[Asterisk-Users] yet another question on DID trunks

david david at atcomm.com
Wed Jan 7 14:57:45 MST 2004


> I'm still trying to examine a DID solution for this customer but don't
> understand how a single trunk (whatever that is--I assumed just a single
> pair of wires like a POTS line, but I'm thinking now it must not be) can
> support multiple (incoming) phones calls.

As another attempt to help clarify this, I can add that DID is a service you subscribe to with your local carrier as a range of numbers that are shared over a smaller number of physical DID trunks brought into your premise by the carrier.  For example, you might buy a block of 50 numbers ranging from 650-555-5200 to 650-555-5249 and subscribe to 5 DID circuits.  

A special signalling method over these trunks delivers the actual number that was dialed (the last 4 digits) to the PBX on each inbound call. This is not the same as ANI.  This is information on the called number, not the calling number.   The PBX then interprets the dialed number information and rings the proper station.  That is a general description of how the classic DID service works over inband/analog signalling.  Each DID circuit can only handle 1 incoming call at a time.  Pure DID circuits are used only for inbound calls, not outbound.
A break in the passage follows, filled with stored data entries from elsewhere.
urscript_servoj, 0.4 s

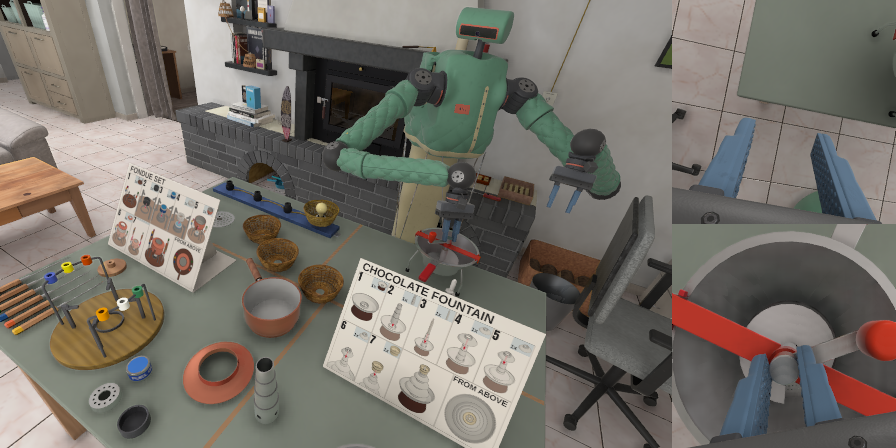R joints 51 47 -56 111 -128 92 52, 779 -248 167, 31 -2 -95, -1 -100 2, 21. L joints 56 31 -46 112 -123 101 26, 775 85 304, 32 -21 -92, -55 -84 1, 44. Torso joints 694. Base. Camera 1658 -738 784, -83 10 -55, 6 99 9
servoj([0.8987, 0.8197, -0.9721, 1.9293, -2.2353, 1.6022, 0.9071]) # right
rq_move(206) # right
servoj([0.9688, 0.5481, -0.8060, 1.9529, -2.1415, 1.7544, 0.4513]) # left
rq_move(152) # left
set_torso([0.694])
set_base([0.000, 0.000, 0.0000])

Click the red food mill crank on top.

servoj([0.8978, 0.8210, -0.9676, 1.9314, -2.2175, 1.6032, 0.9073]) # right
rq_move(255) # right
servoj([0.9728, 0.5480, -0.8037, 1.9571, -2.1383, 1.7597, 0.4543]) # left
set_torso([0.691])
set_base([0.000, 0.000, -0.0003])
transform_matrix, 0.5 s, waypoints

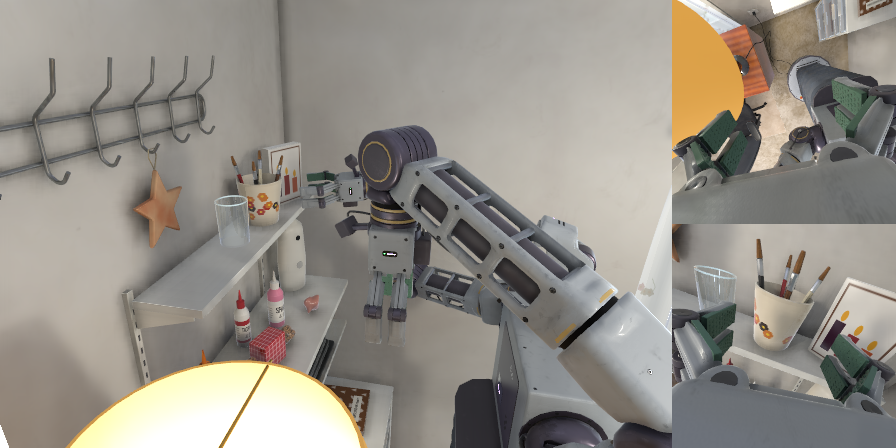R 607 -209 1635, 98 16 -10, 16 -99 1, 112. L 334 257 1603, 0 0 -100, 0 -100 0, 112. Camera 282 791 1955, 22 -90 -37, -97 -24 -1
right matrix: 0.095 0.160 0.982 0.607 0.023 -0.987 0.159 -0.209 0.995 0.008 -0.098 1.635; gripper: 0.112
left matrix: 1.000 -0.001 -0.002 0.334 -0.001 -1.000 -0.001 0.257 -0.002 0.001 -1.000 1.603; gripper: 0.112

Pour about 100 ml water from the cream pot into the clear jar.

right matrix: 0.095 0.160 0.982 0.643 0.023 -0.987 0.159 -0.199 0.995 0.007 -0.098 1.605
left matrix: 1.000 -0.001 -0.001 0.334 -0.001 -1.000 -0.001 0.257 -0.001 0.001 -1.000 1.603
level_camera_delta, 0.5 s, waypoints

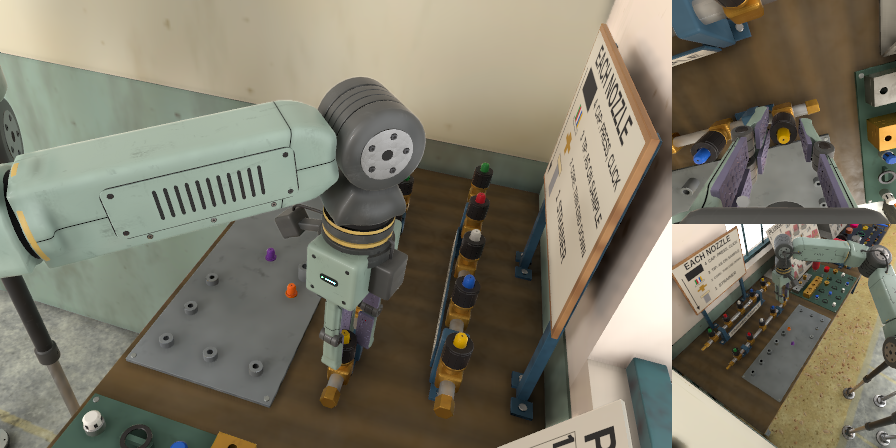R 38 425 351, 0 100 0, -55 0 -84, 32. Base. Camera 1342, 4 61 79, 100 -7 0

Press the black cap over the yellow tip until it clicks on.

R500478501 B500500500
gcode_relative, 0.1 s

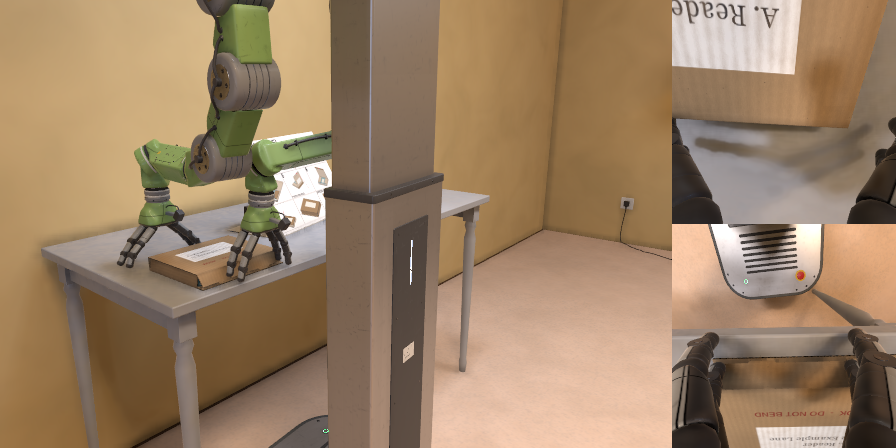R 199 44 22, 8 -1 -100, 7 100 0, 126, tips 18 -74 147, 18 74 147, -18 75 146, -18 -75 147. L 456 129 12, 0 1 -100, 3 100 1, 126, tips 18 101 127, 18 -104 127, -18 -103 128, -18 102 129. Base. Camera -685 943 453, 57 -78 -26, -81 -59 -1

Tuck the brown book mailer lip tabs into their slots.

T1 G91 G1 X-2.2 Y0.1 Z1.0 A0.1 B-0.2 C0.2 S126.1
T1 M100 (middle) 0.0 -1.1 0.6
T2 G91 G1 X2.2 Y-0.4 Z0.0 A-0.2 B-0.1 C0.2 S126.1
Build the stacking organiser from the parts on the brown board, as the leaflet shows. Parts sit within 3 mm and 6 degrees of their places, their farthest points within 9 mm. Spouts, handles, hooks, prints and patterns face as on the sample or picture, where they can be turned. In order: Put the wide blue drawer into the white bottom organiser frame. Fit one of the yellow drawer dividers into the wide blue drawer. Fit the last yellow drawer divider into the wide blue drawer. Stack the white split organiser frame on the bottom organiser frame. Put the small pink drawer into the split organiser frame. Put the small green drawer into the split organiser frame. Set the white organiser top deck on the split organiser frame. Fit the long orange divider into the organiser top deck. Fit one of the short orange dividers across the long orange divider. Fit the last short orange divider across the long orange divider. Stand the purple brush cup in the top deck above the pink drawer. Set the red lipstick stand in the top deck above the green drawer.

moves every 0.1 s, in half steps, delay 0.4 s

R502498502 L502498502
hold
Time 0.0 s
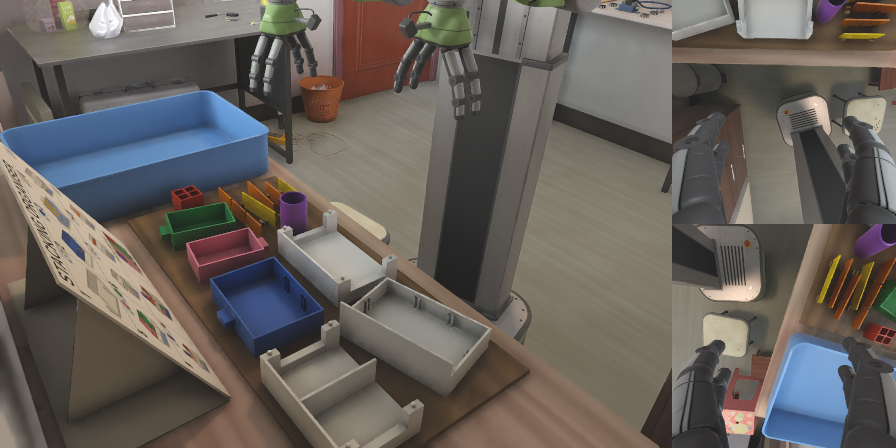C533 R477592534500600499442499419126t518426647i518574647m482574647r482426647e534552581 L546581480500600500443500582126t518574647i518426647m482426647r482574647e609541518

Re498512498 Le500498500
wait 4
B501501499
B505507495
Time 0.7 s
Variations on this exist in the digital signalling to support the same result (ringing a specific phone with 10-digits over shared trunks).  You can do this with ISDN or T1 or Inward 800 service (aka DNIS) or other means.  In some of these cases, the same lines may be used for 2-way traffic (inbound and outbound).  None of these are the same services from the carrier and don't interface with the PBX the same way. They all have a much different pricing structure ranging from, say, $50/mo per DID line, to hundreds or thousands per month for T1 or ISDN PRI (24 or 23 channels).